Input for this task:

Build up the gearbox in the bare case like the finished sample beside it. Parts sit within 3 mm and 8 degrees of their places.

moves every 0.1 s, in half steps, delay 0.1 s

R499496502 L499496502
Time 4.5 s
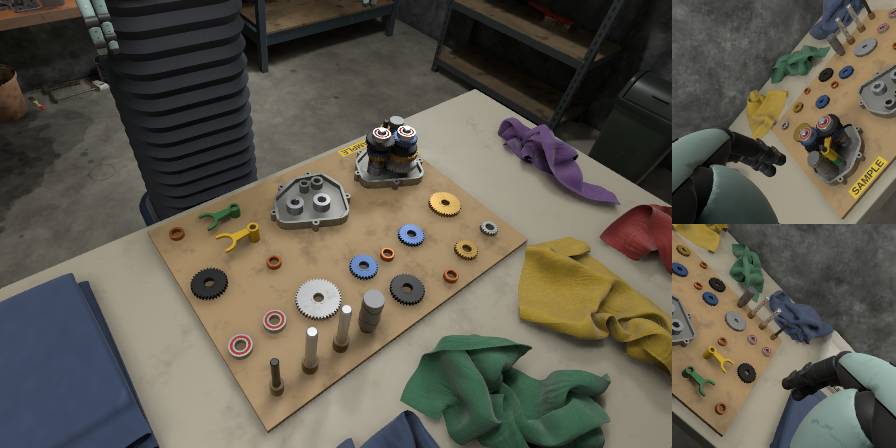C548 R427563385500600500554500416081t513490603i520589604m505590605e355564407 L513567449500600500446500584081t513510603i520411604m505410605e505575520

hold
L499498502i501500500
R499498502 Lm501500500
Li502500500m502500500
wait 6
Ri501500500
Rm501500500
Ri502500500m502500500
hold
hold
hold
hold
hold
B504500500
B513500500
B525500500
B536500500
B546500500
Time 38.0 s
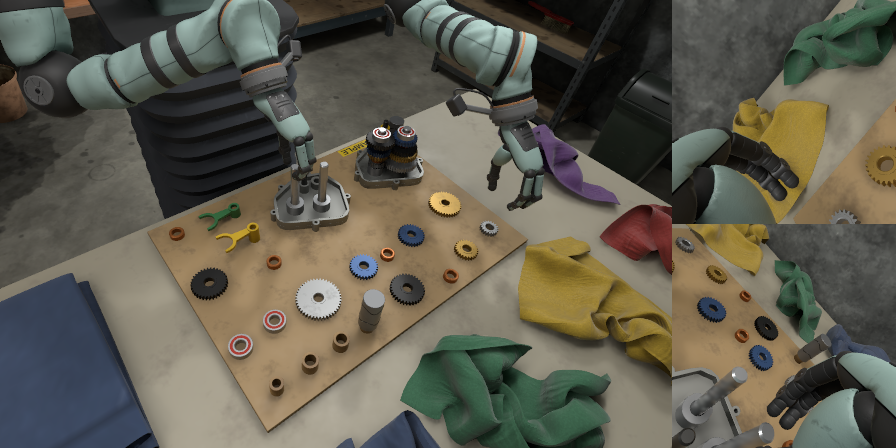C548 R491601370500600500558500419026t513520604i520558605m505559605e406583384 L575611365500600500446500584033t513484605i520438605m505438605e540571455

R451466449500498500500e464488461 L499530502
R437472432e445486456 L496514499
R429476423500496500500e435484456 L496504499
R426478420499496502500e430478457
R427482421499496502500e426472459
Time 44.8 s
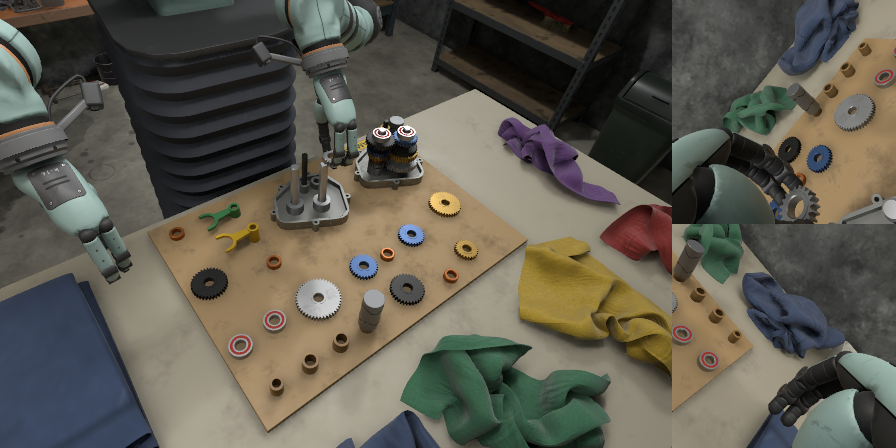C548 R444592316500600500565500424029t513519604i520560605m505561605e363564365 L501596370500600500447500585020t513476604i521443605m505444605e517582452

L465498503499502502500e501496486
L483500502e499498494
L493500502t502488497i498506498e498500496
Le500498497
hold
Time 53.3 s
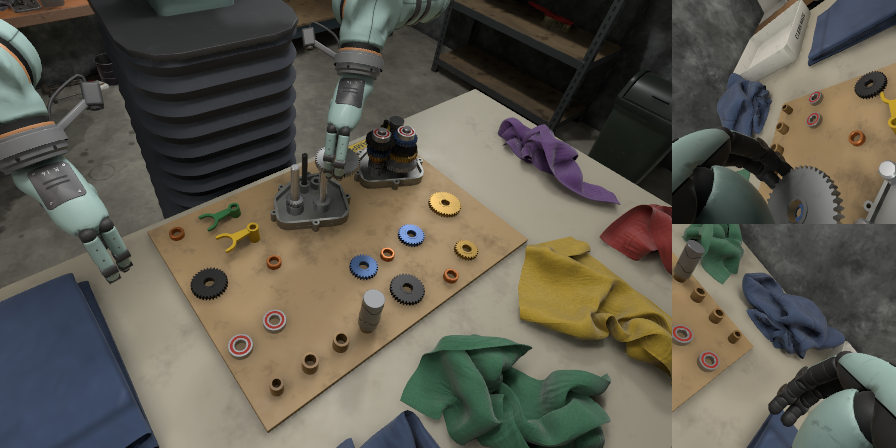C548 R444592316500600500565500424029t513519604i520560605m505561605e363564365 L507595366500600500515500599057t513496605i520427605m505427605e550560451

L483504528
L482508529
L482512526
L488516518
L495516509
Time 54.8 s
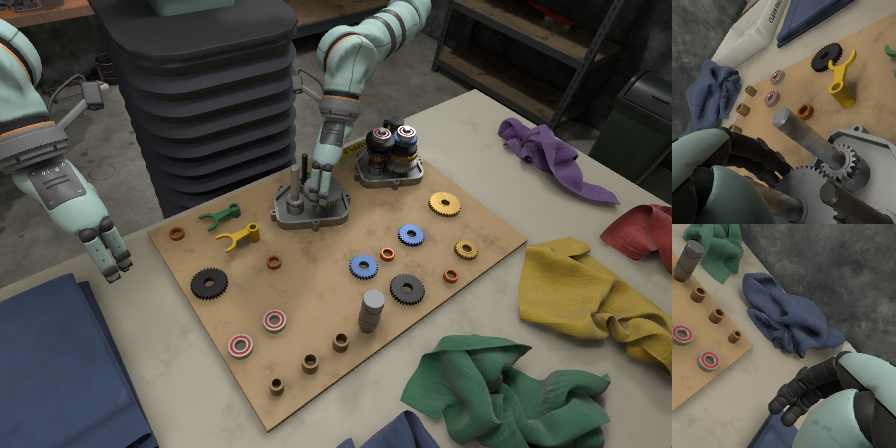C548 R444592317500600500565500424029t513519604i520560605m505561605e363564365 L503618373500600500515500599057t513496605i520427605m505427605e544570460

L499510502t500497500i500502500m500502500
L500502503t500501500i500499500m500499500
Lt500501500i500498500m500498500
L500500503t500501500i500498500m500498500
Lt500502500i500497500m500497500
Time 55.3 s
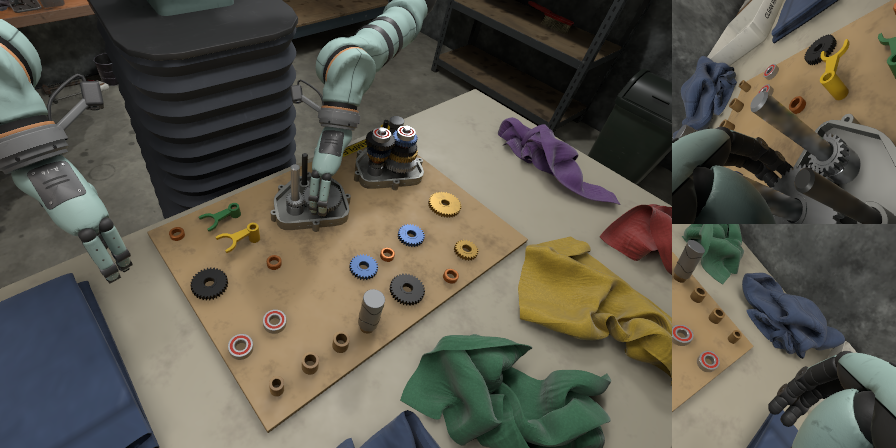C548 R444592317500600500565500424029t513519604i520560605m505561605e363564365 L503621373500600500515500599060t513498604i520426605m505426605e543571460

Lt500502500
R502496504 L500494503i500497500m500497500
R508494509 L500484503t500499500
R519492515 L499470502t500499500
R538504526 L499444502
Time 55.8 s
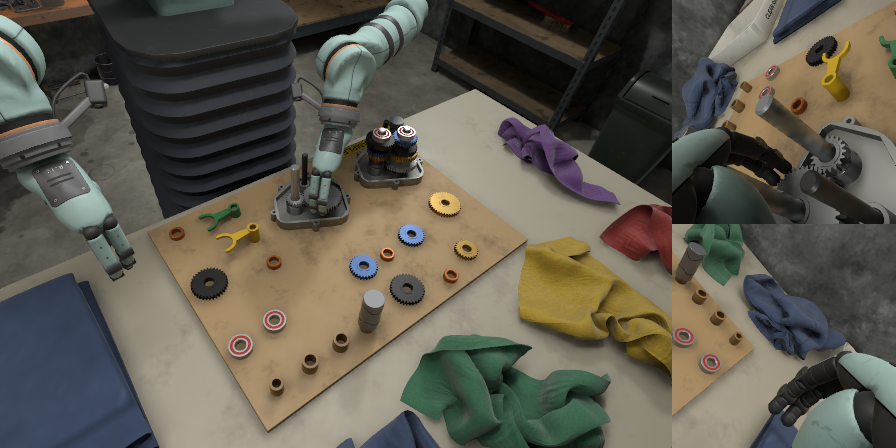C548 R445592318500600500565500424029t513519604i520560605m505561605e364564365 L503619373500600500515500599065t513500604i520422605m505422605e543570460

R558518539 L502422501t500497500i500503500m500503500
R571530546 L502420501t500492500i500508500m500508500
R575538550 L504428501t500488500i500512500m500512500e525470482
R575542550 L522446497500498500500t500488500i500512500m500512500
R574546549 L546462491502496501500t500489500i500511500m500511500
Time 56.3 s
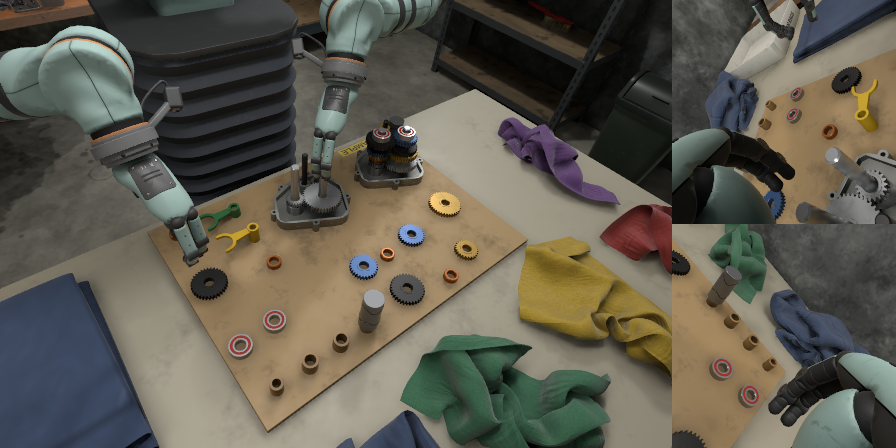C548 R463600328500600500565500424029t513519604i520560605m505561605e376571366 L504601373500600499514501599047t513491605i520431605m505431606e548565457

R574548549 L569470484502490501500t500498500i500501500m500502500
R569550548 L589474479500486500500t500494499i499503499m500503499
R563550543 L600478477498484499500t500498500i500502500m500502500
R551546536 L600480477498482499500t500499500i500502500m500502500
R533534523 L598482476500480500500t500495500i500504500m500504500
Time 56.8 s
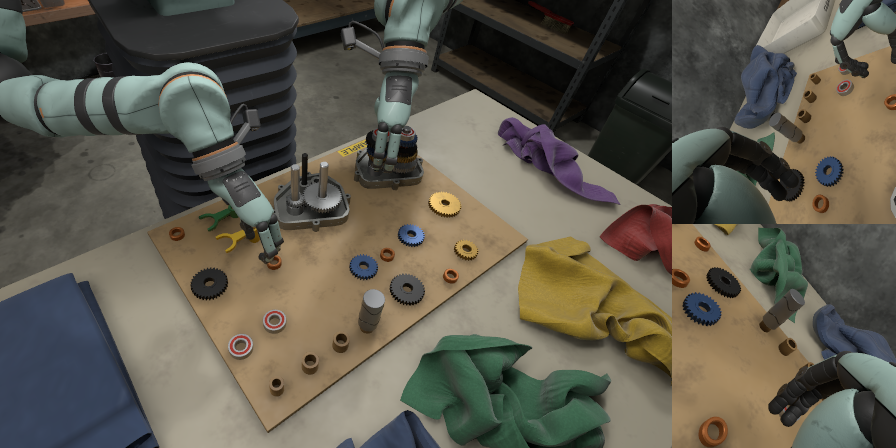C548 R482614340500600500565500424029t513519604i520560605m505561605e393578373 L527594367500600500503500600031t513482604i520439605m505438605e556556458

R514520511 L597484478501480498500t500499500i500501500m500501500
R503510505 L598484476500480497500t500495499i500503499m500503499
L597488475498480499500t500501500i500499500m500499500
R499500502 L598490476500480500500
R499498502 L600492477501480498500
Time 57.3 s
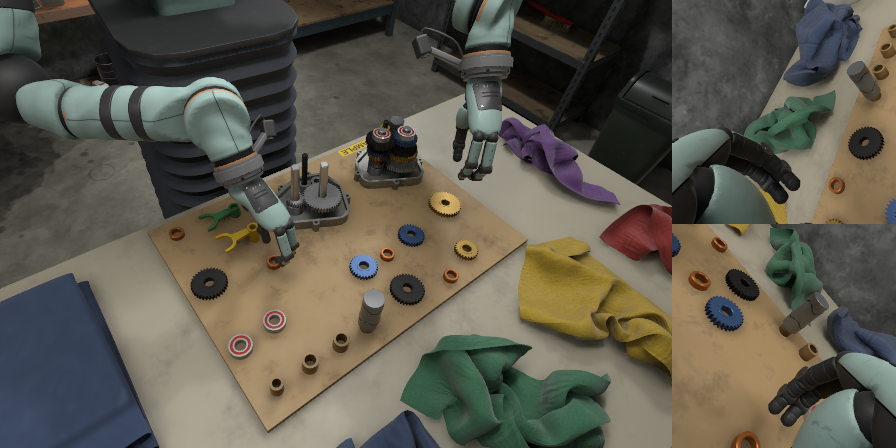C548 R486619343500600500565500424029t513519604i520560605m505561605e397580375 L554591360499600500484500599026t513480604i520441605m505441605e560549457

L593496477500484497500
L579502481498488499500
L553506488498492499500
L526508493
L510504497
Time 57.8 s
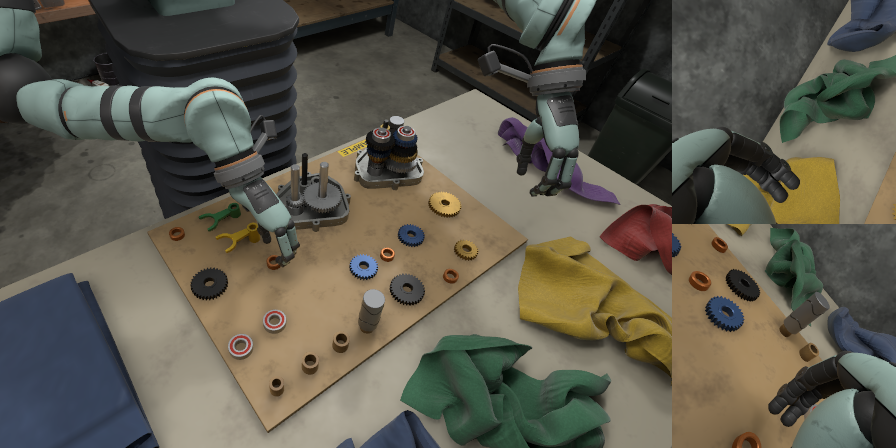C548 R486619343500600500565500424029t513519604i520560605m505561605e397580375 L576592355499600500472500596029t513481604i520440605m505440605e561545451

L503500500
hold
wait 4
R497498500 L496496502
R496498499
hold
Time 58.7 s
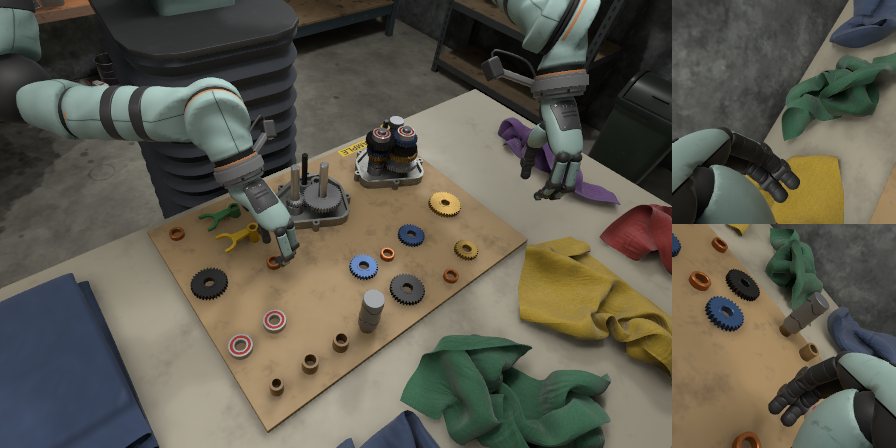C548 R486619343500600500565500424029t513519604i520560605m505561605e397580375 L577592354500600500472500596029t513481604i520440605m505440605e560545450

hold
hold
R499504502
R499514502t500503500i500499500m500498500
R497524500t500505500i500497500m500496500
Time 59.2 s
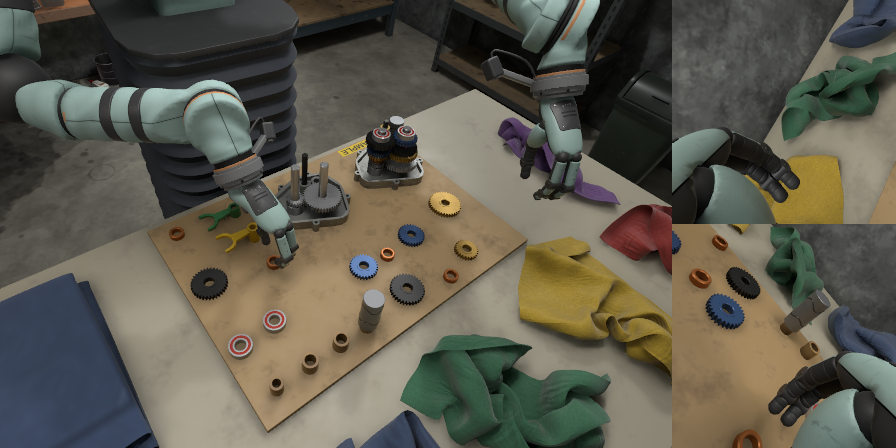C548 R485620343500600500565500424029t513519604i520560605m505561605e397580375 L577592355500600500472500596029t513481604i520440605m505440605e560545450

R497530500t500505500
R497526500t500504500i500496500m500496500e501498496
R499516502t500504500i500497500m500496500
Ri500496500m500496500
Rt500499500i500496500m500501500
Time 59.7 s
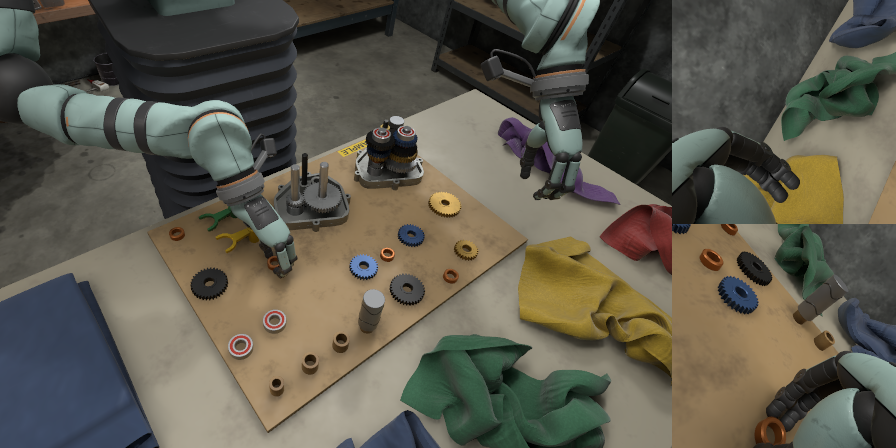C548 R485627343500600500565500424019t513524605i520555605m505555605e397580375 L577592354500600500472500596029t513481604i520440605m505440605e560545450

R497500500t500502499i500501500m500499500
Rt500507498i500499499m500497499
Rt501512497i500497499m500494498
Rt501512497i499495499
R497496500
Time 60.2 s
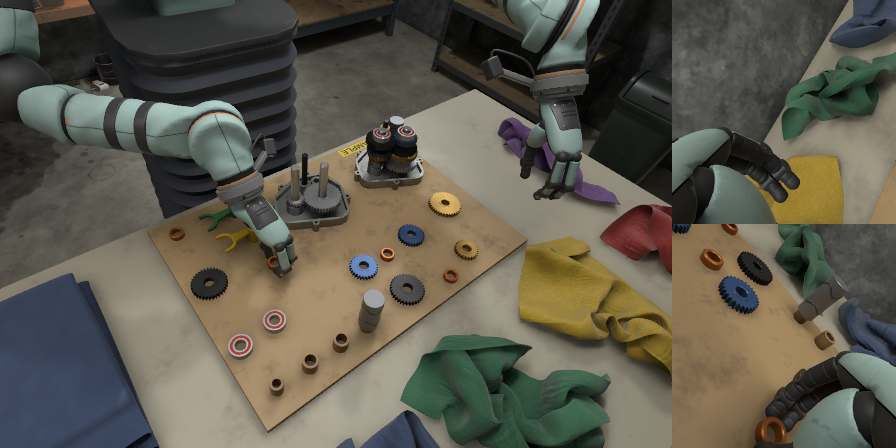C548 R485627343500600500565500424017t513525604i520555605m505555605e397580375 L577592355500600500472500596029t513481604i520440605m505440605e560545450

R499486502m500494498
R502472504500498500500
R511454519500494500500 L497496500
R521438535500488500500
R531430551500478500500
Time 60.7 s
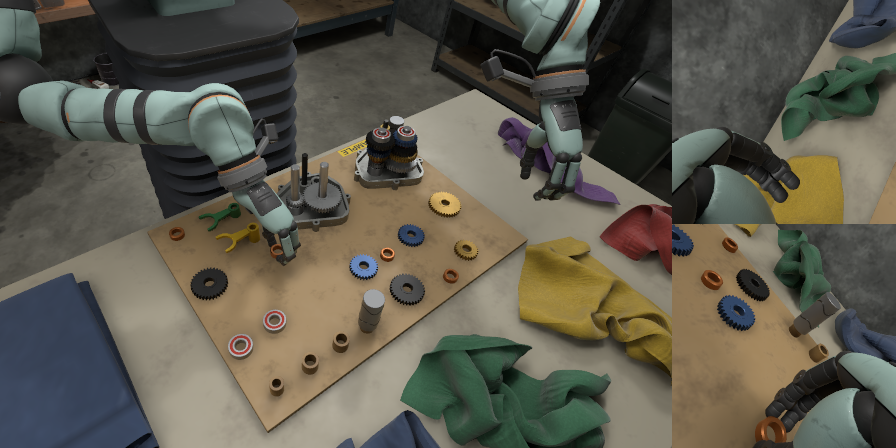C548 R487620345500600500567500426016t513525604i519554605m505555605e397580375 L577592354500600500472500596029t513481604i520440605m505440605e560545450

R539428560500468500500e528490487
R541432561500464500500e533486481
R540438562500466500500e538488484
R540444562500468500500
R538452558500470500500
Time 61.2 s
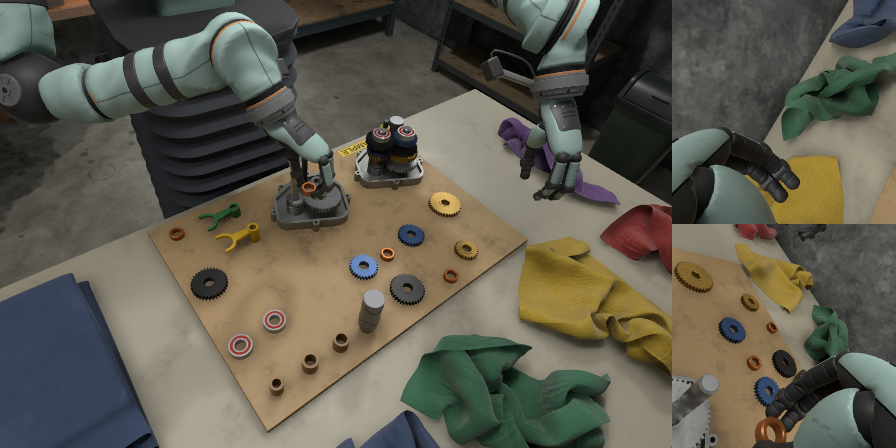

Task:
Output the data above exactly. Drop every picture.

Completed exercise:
Build up the gearbox in the bare case like the finished sample beside it. Parts sit within 3 mm and 8 degrees of their places.

moves every 0.1 s, in half steps, delay 0.1 s

R499496502 L499496502
Time 4.5 s
C548 R427563385500600500554500416081t513490603i520589604m505590605e355564407 L513567449500600500446500584081t513510603i520411604m505410605e505575520

hold
L499498502i501500500
R499498502 Lm501500500
Li502500500m502500500
wait 6
Ri501500500
Rm501500500
Ri502500500m502500500
hold
hold
hold
hold
hold
B504500500
B513500500
B525500500
B536500500
B546500500
Time 38.0 s
C548 R491601370500600500558500419026t513520604i520558605m505559605e406583384 L575611365500600500446500584033t513484605i520438605m505438605e540571455

R451466449500498500500e464488461 L499530502
R437472432e445486456 L496514499
R429476423500496500500e435484456 L496504499
R426478420499496502500e430478457
R427482421499496502500e426472459
Time 44.8 s
C548 R444592316500600500565500424029t513519604i520560605m505561605e363564365 L501596370500600500447500585020t513476604i521443605m505444605e517582452

L465498503499502502500e501496486
L483500502e499498494
L493500502t502488497i498506498e498500496
Le500498497
hold
Time 53.3 s
C548 R444592316500600500565500424029t513519604i520560605m505561605e363564365 L507595366500600500515500599057t513496605i520427605m505427605e550560451

L483504528
L482508529
L482512526
L488516518
L495516509
Time 54.8 s
C548 R444592317500600500565500424029t513519604i520560605m505561605e363564365 L503618373500600500515500599057t513496605i520427605m505427605e544570460

L499510502t500497500i500502500m500502500
L500502503t500501500i500499500m500499500
Lt500501500i500498500m500498500
L500500503t500501500i500498500m500498500
Lt500502500i500497500m500497500
Time 55.3 s
C548 R444592317500600500565500424029t513519604i520560605m505561605e363564365 L503621373500600500515500599060t513498604i520426605m505426605e543571460

Lt500502500
R502496504 L500494503i500497500m500497500
R508494509 L500484503t500499500
R519492515 L499470502t500499500
R538504526 L499444502
Time 55.8 s
C548 R445592318500600500565500424029t513519604i520560605m505561605e364564365 L503619373500600500515500599065t513500604i520422605m505422605e543570460

R558518539 L502422501t500497500i500503500m500503500
R571530546 L502420501t500492500i500508500m500508500
R575538550 L504428501t500488500i500512500m500512500e525470482
R575542550 L522446497500498500500t500488500i500512500m500512500
R574546549 L546462491502496501500t500489500i500511500m500511500
Time 56.3 s
C548 R463600328500600500565500424029t513519604i520560605m505561605e376571366 L504601373500600499514501599047t513491605i520431605m505431606e548565457

R574548549 L569470484502490501500t500498500i500501500m500502500
R569550548 L589474479500486500500t500494499i499503499m500503499
R563550543 L600478477498484499500t500498500i500502500m500502500
R551546536 L600480477498482499500t500499500i500502500m500502500
R533534523 L598482476500480500500t500495500i500504500m500504500
Time 56.8 s
C548 R482614340500600500565500424029t513519604i520560605m505561605e393578373 L527594367500600500503500600031t513482604i520439605m505438605e556556458

R514520511 L597484478501480498500t500499500i500501500m500501500
R503510505 L598484476500480497500t500495499i500503499m500503499
L597488475498480499500t500501500i500499500m500499500
R499500502 L598490476500480500500
R499498502 L600492477501480498500
Time 57.3 s
C548 R486619343500600500565500424029t513519604i520560605m505561605e397580375 L554591360499600500484500599026t513480604i520441605m505441605e560549457

L593496477500484497500
L579502481498488499500
L553506488498492499500
L526508493
L510504497
Time 57.8 s
C548 R486619343500600500565500424029t513519604i520560605m505561605e397580375 L576592355499600500472500596029t513481604i520440605m505440605e561545451

L503500500
hold
wait 4
R497498500 L496496502
R496498499
hold
Time 58.7 s
C548 R486619343500600500565500424029t513519604i520560605m505561605e397580375 L577592354500600500472500596029t513481604i520440605m505440605e560545450

hold
hold
R499504502
R499514502t500503500i500499500m500498500
R497524500t500505500i500497500m500496500
Time 59.2 s
C548 R485620343500600500565500424029t513519604i520560605m505561605e397580375 L577592355500600500472500596029t513481604i520440605m505440605e560545450

R497530500t500505500
R497526500t500504500i500496500m500496500e501498496
R499516502t500504500i500497500m500496500
Ri500496500m500496500
Rt500499500i500496500m500501500
Time 59.7 s
C548 R485627343500600500565500424019t513524605i520555605m505555605e397580375 L577592354500600500472500596029t513481604i520440605m505440605e560545450

R497500500t500502499i500501500m500499500
Rt500507498i500499499m500497499
Rt501512497i500497499m500494498
Rt501512497i499495499
R497496500
Time 60.2 s
C548 R485627343500600500565500424017t513525604i520555605m505555605e397580375 L577592355500600500472500596029t513481604i520440605m505440605e560545450

R499486502m500494498
R502472504500498500500
R511454519500494500500 L497496500
R521438535500488500500
R531430551500478500500
Time 60.7 s
C548 R487620345500600500567500426016t513525604i519554605m505555605e397580375 L577592354500600500472500596029t513481604i520440605m505440605e560545450

R539428560500468500500e528490487
R541432561500464500500e533486481
R540438562500466500500e538488484
R540444562500468500500
R538452558500470500500
Time 61.2 s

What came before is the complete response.